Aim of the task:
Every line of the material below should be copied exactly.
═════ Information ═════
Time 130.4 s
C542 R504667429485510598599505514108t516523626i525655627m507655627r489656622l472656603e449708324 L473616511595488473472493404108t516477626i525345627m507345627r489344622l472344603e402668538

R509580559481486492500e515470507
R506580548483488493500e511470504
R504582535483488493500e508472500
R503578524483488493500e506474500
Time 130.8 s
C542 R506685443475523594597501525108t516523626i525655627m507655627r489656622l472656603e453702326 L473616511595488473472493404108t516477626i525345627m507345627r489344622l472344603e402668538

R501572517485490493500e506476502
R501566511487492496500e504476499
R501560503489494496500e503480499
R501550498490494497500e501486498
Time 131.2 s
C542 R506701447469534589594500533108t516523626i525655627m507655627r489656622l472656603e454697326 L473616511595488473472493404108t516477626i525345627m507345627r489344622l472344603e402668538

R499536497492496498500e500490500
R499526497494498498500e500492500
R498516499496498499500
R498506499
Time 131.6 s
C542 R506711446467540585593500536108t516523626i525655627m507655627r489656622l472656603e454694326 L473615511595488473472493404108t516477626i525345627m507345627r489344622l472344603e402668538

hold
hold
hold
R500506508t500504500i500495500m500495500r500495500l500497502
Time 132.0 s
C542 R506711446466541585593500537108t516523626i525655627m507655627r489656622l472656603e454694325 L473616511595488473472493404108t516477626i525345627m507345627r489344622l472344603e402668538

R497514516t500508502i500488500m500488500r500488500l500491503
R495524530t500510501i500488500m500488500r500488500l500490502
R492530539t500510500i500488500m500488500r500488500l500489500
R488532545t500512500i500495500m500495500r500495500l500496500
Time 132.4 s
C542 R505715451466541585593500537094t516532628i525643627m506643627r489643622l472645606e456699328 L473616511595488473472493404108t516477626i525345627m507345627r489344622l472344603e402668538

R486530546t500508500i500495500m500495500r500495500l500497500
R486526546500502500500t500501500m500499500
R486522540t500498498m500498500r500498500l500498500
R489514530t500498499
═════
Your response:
Time 130.4 s
C542 R504667429485510598599505514108t516523626i525655627m507655627r489656622l472656603e449708324 L473616511595488473472493404108t516477626i525345627m507345627r489344622l472344603e402668538

R509580559481486492500e515470507
R506580548483488493500e511470504
R504582535483488493500e508472500
R503578524483488493500e506474500
Time 130.8 s
C542 R506685443475523594597501525108t516523626i525655627m507655627r489656622l472656603e453702326 L473616511595488473472493404108t516477626i525345627m507345627r489344622l472344603e402668538

R501572517485490493500e506476502
R501566511487492496500e504476499
R501560503489494496500e503480499
R501550498490494497500e501486498
Time 131.2 s
C542 R506701447469534589594500533108t516523626i525655627m507655627r489656622l472656603e454697326 L473616511595488473472493404108t516477626i525345627m507345627r489344622l472344603e402668538

R499536497492496498500e500490500
R499526497494498498500e500492500
R498516499496498499500
R498506499
Time 131.6 s
C542 R506711446467540585593500536108t516523626i525655627m507655627r489656622l472656603e454694326 L473615511595488473472493404108t516477626i525345627m507345627r489344622l472344603e402668538

hold
hold
hold
R500506508t500504500i500495500m500495500r500495500l500497502
Time 132.0 s
C542 R506711446466541585593500537108t516523626i525655627m507655627r489656622l472656603e454694325 L473616511595488473472493404108t516477626i525345627m507345627r489344622l472344603e402668538

R497514516t500508502i500488500m500488500r500488500l500491503
R495524530t500510501i500488500m500488500r500488500l500490502
R492530539t500510500i500488500m500488500r500488500l500489500
R488532545t500512500i500495500m500495500r500495500l500496500
Time 132.4 s
C542 R505715451466541585593500537094t516532628i525643627m506643627r489643622l472645606e456699328 L473616511595488473472493404108t516477626i525345627m507345627r489344622l472344603e402668538

R486530546t500508500i500495500m500495500r500495500l500497500
R486526546500502500500t500501500m500499500
R486522540t500498498m500498500r500498500l500498500
R489514530t500498499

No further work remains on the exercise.